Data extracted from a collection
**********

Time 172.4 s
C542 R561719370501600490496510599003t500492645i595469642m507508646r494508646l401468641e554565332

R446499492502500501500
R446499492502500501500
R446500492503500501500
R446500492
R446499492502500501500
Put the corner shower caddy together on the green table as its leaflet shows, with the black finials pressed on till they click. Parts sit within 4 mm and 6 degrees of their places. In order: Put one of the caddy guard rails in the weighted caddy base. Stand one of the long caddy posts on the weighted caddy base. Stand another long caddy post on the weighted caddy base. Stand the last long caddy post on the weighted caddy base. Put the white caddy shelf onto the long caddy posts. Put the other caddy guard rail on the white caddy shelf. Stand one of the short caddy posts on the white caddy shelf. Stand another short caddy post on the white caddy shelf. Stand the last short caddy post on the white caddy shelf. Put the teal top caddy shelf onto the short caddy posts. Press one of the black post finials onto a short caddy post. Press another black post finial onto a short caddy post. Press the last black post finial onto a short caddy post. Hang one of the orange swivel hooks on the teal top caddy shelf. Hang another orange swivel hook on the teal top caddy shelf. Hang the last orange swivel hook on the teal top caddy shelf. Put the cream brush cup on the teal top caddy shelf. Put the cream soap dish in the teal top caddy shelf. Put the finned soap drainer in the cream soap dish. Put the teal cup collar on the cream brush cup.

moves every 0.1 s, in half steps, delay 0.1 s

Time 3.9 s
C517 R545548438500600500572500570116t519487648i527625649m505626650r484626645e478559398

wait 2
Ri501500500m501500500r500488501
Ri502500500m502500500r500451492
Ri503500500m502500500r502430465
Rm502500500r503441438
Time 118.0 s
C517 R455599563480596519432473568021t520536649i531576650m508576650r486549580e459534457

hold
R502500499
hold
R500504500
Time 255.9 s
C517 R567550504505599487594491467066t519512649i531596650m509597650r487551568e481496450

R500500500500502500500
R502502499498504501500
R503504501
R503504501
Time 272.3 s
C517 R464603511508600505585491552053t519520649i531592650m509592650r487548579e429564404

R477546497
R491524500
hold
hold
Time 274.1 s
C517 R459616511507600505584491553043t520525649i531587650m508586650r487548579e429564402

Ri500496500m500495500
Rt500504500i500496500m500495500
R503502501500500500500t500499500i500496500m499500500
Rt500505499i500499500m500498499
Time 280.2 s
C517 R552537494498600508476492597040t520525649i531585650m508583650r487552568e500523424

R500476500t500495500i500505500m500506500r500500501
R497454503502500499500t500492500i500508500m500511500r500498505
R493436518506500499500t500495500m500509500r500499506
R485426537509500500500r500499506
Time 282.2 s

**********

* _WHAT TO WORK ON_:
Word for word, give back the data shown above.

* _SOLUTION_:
Time 172.4 s
C542 R561719370501600490496510599003t500492645i595469642m507508646r494508646l401468641e554565332

R446499492502500501500
R446499492502500501500
R446500492503500501500
R446500492
R446499492502500501500
Put the corner shower caddy together on the green table as its leaflet shows, with the black finials pressed on till they click. Parts sit within 4 mm and 6 degrees of their places. In order: Put one of the caddy guard rails in the weighted caddy base. Stand one of the long caddy posts on the weighted caddy base. Stand another long caddy post on the weighted caddy base. Stand the last long caddy post on the weighted caddy base. Put the white caddy shelf onto the long caddy posts. Put the other caddy guard rail on the white caddy shelf. Stand one of the short caddy posts on the white caddy shelf. Stand another short caddy post on the white caddy shelf. Stand the last short caddy post on the white caddy shelf. Put the teal top caddy shelf onto the short caddy posts. Press one of the black post finials onto a short caddy post. Press another black post finial onto a short caddy post. Press the last black post finial onto a short caddy post. Hang one of the orange swivel hooks on the teal top caddy shelf. Hang another orange swivel hook on the teal top caddy shelf. Hang the last orange swivel hook on the teal top caddy shelf. Put the cream brush cup on the teal top caddy shelf. Put the cream soap dish in the teal top caddy shelf. Put the finned soap drainer in the cream soap dish. Put the teal cup collar on the cream brush cup.

moves every 0.1 s, in half steps, delay 0.1 s

Time 3.9 s
C517 R545548438500600500572500570116t519487648i527625649m505626650r484626645e478559398

wait 2
Ri501500500m501500500r500488501
Ri502500500m502500500r500451492
Ri503500500m502500500r502430465
Rm502500500r503441438
Time 118.0 s
C517 R455599563480596519432473568021t520536649i531576650m508576650r486549580e459534457

hold
R502500499
hold
R500504500
Time 255.9 s
C517 R567550504505599487594491467066t519512649i531596650m509597650r487551568e481496450

R500500500500502500500
R502502499498504501500
R503504501
R503504501
Time 272.3 s
C517 R464603511508600505585491552053t519520649i531592650m509592650r487548579e429564404

R477546497
R491524500
hold
hold
Time 274.1 s
C517 R459616511507600505584491553043t520525649i531587650m508586650r487548579e429564402

Ri500496500m500495500
Rt500504500i500496500m500495500
R503502501500500500500t500499500i500496500m499500500
Rt500505499i500499500m500498499
Time 280.2 s
C517 R552537494498600508476492597040t520525649i531585650m508583650r487552568e500523424

R500476500t500495500i500505500m500506500r500500501
R497454503502500499500t500492500i500508500m500511500r500498505
R493436518506500499500t500495500m500509500r500499506
R485426537509500500500r500499506
Time 282.2 s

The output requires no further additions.